The Eye

Profanity-Laden Advice From an Inspirational Poster in Apple’s Design Guru Jony Ives’ Office

The Classic Advice Print for designers from Brian Buirge and Jason Bacher of Good Fucking Design Advice. Apple designer Jony Ive has a version of this print on his office wall.

Courtesy of GFDA

While reading the new profile of Apple design guru Jony Ive in the New Yorker, I found myself yearning for visuals when writer Ian Parker described the contents of Ive’s sketchbooks. Not to mention the décor of his office inside the Apple design studio: “Overlapping framed images leaned against the wall: a Banksy print of the Queen with the face of a chimpanzee, and a poster, well known in design circles, that begins, ‘Believe in your fucking self. Stay up all fucking night,’ and ends, many admonitions later, ‘Think about all the fucking possibilities.’ ”

So I wondered about the story behind the profane pep talk of an inspirational poster on the wall of the man who makes some of the most covetable design objects in the world.

Courtesy of GFDA

The poster is by Brian Buirge and Jason Bacher, who started Good Fucking Design Advice “on a whim” in 2010, they told me in an email.    

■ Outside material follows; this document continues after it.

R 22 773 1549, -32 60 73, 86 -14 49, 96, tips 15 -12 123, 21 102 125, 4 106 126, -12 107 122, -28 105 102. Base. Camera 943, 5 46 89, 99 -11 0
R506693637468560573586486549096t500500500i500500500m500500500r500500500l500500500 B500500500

“We were on a walk back from getting coffee one morning early in our graduate school experience at Kent State University and were joking around about creating a site where students could go for design advice,” they said. “As we got more and more caffeinated, we added in the foul-language component and found the idea hilarious like a couple of 10-year-olds. We immediately went back to the grad studio, dropped the rest of our work for the day, and got to work.”

Buirge stayed in Ohio, and Bacher is now based in Brooklyn, but they have since gone on to collaborate on posters, coffee mugs, and T-shirts. They travel around the country and beyond, giving talks and workshops at universities, startups, and chapters of the professional design organization AIGA.

Courtesy of GFDA

The GFDA website dispenses a rotating trove of advice tidbits (at 250 and counting) that the designers say they sourced from their own experiences as designers, students, teachers, and business owners. “When we sat down to design the poster, we picked our 25 favorites from that initial list,” they said. “The ordering of the first few pieces of advice and the last few were very deliberate, and the ones in the middle were admittedly ordered so we could get the best rag of type possible.”

The designers said they chose a “visually neutral” approach for GFDA. “In that neutrality and minimalism, it allowed the advice, arguably the most important feature of the site, to sit as the most dominant element of the design,” they said. Knowing they were “designing for designers” led them to choose Helvetica in black, white, warm red, and silver/gray.

Courtesy of GFDA

So is their Classic Advice Print simply a gratuitously sweary version of conventional inspirational posters for creatives? Or is it actually a glowing testament to the galvanizing motivational power of the F-word?

“The site/poster/company was never in response to other inspirational posters,” they said. “The use of the F-word was certainly at first very funny to us in a tongue-in-cheek kind of way, but ultimately has grown to represent the passionate approach to being a creative that we often preach about and continue practice ourselves.”

The designers have a “family friendly” button on their website offering a thinly veiled block on the offending expletive (and a similar version of the poster).

Courtesy of GFDA

“The family friendly poster (and feature on our site) was actually in response to some of the criticism we received about using the F-word,” they said. “In all honesty it was our way of snubbing our nose at the critics, because we made the poster such that you can still clearly tell what word is barely hidden from sight.”

I asked them what they thought about Ive having their poster on his Apple office wall. “Just gratitude,” they said.